Symbolic processing was obviously a bad approach to building a thinking machine. Well, obvious now, 40 years ago probably not as much, but there were strong hints back then, too.
"AI agent" roughly just means invoking the system repeatedly in a while loop, and giving the system a degree of control when to stop the loop. That's not a particularly novel or breakthrough idea, so similarities are not surprising.
I'm not convinced that symbolic processing doesn't still have a place in AI though. My feeling about language models is that, while they can be eerily good at solving problems, they're still not as capable of maintaining logical consistency as a symbolic program would be.
Sure, we obviously weren't going to get to this point with only symbolic processing, but it doesn't have to be either/or.
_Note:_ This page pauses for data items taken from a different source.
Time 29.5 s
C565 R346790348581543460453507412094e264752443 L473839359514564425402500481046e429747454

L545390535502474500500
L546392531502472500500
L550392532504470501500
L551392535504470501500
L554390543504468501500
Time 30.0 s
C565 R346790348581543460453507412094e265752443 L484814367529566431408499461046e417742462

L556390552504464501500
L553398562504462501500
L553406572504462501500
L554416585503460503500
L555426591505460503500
I think combining neural nets with symbolic approaches could lead to some interesting results (and indeed I see some people are trying this, e.g. https://arxiv.org/abs/2409.11589)
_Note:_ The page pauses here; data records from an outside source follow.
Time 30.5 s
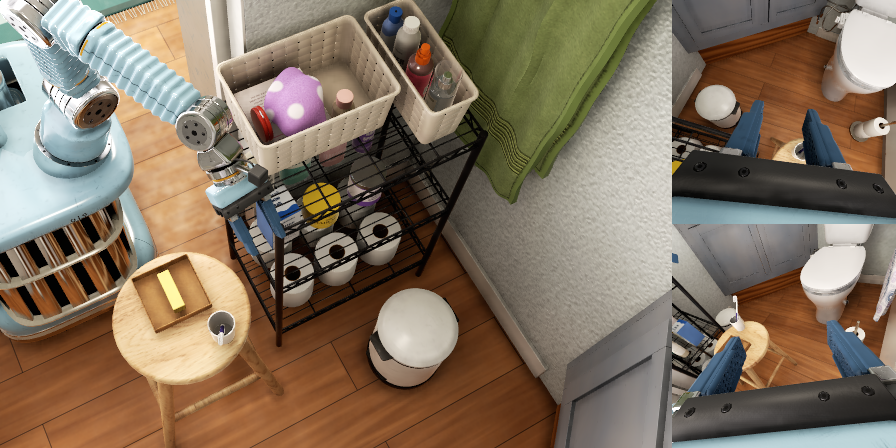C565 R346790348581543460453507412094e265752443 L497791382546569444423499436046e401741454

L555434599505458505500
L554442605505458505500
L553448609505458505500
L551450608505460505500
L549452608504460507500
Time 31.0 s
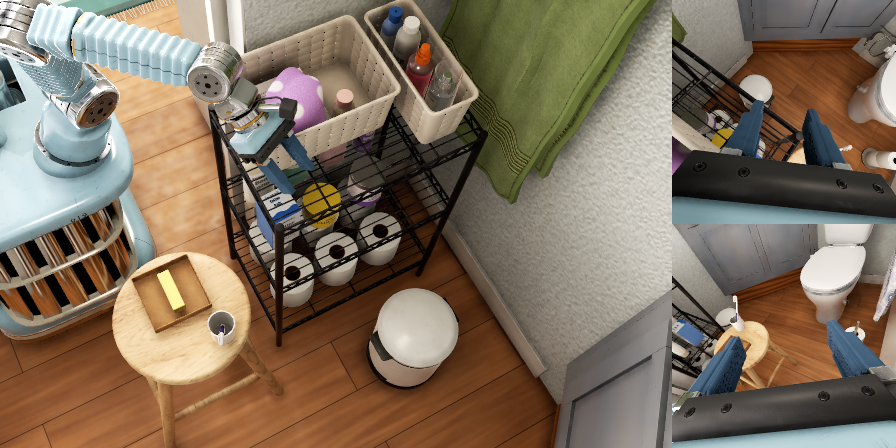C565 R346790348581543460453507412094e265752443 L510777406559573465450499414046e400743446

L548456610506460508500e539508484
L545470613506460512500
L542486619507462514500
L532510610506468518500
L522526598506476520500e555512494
I agree that symbolic processing still has a role - but I think it's the same role it has for us: formal reasoning. I.e. a specialized tool.
"Logical consistency" is exactly the kind of red herring that got us stuck with symbolic approach longer than it should. Humans aren't logically consistent either - except in some special situations, such as solving logic problems in school.
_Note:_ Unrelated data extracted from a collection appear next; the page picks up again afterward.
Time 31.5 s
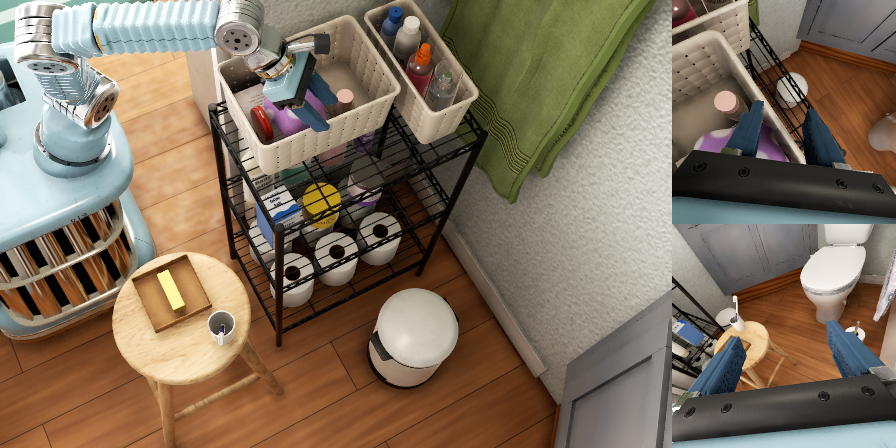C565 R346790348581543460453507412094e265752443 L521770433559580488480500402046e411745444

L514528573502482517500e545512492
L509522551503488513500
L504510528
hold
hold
Nothing in how we think, how we perceive the world, categorize it and communicate about it has any sharp boundaries. Everything gets fuzzy or ill-defined if you focus on it. It's not by accident. It should've been apparent even then, that we think stochastically, not via formal logic. Or maybe the Bayesian interpretation of probabilities was too new back then?
Related blind alley we got stuck in for way longer than we should've (many people are still stuck there) is in trying to model natural language using formal grammars, or worse, argue that our minds must be processing them this way. It's not how language works. LLMs are arguably a conclusive empirical proof of that.
Yeah, I agree logic and symbolic reasoning have to be _applications_ of intelligence, not the actual substrate. My gut feel is that intelligence is almost definitionally chaotic and opaque. If one thing prevents superhuman AGI, I suspect it will be that targeted improvements in intelligence are almost impossible, and it will come down to the energy we can throw at the problem and the experiments we're able to run and evaluate.
What’s interesting to me is the rise of agentic approaches which are effectively “build a plethora of tools and heuristics” with an outer loop that combines, mutates and assigns values to these components. Where before that process was more rigid, we now have access to much more fluid intelligence but the structure feels similar - let the AI prod at the world and make experiments, then look at what worked and think of some plausible enhancements. At a certain point you’re enhancing the code that enhances the enhancer and all bets are off.